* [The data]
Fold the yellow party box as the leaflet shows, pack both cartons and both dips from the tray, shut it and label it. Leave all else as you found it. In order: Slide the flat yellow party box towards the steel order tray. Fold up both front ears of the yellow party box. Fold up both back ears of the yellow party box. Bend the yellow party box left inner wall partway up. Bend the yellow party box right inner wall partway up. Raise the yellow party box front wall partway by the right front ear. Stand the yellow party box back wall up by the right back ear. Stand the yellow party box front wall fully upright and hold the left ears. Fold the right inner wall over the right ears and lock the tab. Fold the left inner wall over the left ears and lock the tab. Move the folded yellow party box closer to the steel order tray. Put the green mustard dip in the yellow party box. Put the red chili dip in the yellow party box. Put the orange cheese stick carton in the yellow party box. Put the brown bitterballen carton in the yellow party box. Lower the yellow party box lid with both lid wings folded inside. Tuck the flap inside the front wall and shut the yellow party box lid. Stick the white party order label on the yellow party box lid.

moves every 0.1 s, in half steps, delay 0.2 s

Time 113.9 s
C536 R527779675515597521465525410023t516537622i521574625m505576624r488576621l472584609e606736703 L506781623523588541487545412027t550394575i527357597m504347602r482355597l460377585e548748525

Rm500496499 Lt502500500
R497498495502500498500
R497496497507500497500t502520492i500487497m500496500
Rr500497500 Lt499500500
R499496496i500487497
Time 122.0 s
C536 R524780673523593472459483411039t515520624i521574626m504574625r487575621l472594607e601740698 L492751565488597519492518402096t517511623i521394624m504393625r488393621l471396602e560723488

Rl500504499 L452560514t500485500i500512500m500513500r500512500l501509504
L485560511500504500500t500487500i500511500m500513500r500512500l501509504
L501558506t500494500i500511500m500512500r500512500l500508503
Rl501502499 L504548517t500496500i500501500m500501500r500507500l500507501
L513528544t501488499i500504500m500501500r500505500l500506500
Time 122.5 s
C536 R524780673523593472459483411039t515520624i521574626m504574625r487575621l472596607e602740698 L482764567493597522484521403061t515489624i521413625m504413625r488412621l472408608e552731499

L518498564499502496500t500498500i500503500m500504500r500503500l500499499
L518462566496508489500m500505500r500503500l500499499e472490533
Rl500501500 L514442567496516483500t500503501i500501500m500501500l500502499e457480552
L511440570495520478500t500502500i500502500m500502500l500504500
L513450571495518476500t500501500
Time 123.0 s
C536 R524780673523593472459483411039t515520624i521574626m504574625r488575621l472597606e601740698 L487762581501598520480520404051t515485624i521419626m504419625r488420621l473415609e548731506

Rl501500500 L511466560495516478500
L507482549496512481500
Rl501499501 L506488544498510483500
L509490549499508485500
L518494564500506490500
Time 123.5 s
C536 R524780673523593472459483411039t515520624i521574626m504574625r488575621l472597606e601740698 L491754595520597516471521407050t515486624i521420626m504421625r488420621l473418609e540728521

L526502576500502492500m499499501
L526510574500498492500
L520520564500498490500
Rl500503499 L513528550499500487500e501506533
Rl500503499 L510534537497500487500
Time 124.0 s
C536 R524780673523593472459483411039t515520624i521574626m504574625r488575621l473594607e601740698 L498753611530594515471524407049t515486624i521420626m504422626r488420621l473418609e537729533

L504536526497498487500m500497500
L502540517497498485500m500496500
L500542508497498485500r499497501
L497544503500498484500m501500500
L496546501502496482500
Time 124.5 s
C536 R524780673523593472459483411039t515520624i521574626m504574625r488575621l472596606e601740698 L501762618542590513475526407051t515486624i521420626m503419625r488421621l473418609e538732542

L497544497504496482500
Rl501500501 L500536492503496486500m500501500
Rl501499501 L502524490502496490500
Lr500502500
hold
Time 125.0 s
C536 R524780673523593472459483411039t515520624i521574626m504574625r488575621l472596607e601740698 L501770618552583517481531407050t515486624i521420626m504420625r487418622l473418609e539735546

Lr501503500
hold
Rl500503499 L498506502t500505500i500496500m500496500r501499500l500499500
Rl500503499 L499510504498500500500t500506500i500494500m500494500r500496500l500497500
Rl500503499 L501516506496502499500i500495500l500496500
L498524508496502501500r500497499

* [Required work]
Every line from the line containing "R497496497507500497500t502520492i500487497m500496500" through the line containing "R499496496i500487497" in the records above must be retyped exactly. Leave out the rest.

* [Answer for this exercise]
R497496497507500497500t502520492i500487497m500496500
Rr500497500 Lt499500500
R499496496i500487497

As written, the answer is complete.